Within a week after the Proclamation, it was proposed that Sir Roger de Coverley should go to the play, where he had not been for twenty years. The Spectator, No. 335, says: "My friend asked me if there would not be some danger in coming home late, in case the Mohocks should be abroad. 'I assure you,' says he, 'I thought I had fallen into their hands last night; for I observed two or three lusty black men that followed me half-way up Fleet-street, and mended their pace behind me, in proportion as I put on to get away from them." However, Sir Roger threw them out, at the end of Norfolk Street, where he doubled the corner, and got shelter in his lodgings before they could imagine what was become of him. It was finally arranged that Captain Sentry should make one of the party for the play, and that Sir Roger's coach should be got ready, the fore wheels being newly mended. "The Captain," says the Spectator, "who did not fail to meet me at the appointed hour, bid Sir Roger fear nothing, for that he had put on the same sword which he made use of at the battle of Steenkirk. Sir Roger's servants, and among the rest, my old friend the butler, had, I found, provided themselves with good oaken plants, to attend their master upon this occasion. When he placed him in his coach, with myself at his left hand, the Captain before him, and his butler at the head of his footmen in the rear, we convoyed him in safety to the playhouse." The play was Ambrose Phillips's new tragedy of The Distressed Mother: at its close, Sir Roger went out fully satisfied with his entertainment; and, says the Spectator, "we guarded him to his lodging in the same manner that we guarded him to the playhouse."

The subject is resumed with much humour, by Budgell, in the Spectator, No. 347, where the doubts as to the actual existence of Mohocks are examined. "They will have it," says the Spectator, "that the Mohocks are like those spectres and apparitions which frighten several towns and villages in Her Majesty's dominions, though they were never seen by any of the inhabitants. Others are apt to think that these Mohocks are a kind of bull-beggars, first invented by prudent married men and masters of families, in order to deter their wives and daughters from taking the air at unseasonable hours; and that when they tell them 'the Mohocks will catch them,' it is a caution of the same nature with that of our forefathers, when they bid their children have a care of Raw-head and Bloody-bones." Then we have, from a Correspondent of the Spectator, "the manifesto of Taw Waw Eben Zan Kaladar, Emperor of the Mohocks," vindicating his imperial dignity from the false aspersions cast on it, signifying the imperial abhorrence and detestation of such tumultuous and irregular proceedings; and notifying that all wounds, hurts, damage, or detriment, received in limb or limbs, otherwise than shall be hereafter specified, shall be committed to the care of the Emperor's surgeon, and cured at his own expense, in some one or other of those hospitals which he is erecting for that purpose.
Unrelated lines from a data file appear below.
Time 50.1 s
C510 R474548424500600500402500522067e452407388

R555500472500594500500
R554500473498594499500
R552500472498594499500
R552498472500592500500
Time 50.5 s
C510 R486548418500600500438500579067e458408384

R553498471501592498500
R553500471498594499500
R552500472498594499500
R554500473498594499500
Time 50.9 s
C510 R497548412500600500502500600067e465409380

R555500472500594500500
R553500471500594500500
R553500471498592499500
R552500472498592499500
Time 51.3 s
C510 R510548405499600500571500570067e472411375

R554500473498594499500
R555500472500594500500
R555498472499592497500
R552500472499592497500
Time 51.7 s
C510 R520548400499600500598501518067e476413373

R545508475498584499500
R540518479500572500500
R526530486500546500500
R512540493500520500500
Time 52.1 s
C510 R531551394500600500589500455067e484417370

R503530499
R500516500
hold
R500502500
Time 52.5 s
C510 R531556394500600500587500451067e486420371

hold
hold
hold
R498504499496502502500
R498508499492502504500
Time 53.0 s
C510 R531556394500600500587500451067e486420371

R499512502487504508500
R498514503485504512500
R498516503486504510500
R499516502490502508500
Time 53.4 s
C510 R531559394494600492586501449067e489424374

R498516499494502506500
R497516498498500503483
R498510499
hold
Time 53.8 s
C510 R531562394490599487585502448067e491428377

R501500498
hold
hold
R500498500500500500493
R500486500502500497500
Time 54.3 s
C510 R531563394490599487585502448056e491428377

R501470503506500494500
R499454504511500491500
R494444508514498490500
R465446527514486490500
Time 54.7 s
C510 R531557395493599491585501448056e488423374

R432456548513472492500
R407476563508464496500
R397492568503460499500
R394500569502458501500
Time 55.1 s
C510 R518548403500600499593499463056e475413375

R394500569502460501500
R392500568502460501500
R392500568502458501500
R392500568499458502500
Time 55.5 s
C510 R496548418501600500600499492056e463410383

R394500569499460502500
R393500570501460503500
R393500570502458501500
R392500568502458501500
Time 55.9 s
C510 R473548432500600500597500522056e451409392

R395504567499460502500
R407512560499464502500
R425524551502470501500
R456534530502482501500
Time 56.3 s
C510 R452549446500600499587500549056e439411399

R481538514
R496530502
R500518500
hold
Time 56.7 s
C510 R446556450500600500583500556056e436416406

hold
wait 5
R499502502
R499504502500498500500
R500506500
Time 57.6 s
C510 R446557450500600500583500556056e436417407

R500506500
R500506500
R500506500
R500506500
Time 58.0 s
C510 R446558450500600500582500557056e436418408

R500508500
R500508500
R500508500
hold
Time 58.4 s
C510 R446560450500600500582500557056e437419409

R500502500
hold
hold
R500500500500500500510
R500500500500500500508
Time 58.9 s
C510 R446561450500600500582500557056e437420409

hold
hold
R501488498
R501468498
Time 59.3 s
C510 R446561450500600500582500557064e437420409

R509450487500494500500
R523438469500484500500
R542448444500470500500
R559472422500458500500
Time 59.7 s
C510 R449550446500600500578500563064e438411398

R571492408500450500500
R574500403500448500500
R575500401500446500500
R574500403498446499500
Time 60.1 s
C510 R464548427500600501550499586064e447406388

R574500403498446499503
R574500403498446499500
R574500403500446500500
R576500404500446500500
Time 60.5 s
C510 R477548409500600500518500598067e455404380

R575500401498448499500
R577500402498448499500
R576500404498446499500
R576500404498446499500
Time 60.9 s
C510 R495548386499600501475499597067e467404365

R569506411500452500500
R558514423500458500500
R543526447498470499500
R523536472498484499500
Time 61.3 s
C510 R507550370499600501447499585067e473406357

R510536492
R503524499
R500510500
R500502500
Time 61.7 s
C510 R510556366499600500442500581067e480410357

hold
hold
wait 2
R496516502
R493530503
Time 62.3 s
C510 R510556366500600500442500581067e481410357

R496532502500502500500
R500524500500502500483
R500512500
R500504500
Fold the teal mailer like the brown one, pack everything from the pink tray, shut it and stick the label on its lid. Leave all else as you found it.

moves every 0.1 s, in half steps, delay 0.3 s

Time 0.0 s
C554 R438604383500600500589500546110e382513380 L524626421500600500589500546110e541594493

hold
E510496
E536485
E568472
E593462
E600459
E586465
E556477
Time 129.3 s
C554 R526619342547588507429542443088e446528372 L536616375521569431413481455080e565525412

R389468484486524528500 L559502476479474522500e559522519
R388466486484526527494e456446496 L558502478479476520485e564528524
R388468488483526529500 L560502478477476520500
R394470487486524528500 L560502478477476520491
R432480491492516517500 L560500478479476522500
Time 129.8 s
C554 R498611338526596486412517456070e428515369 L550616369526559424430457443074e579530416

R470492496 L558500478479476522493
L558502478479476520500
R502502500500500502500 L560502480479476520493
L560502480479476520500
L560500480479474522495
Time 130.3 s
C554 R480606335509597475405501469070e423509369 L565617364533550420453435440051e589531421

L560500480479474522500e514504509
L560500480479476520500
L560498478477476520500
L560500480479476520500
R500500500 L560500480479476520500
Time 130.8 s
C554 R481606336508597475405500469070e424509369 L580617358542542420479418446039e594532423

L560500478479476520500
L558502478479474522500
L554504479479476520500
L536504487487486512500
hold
Among other things it is decreed "that they never tip the lion upon man, woman, or child, till the clock at St. Dunstan's shall have struck one;" "that the sweat be never given till between the hours of one and two;" "that the sweaters do establish their hummums in such close places, alleys, nooks and corners, that the patient or patients may not be in danger of catching cold;" "that the tumblers, to whose care we chiefly commit the female sex, confine themselves to Drury-lane and the purlieus of the Temple," etc. "Given from our Court at the Devil Tavern," etc.

The Mohocks held together until nearly the end of the reign of George the First.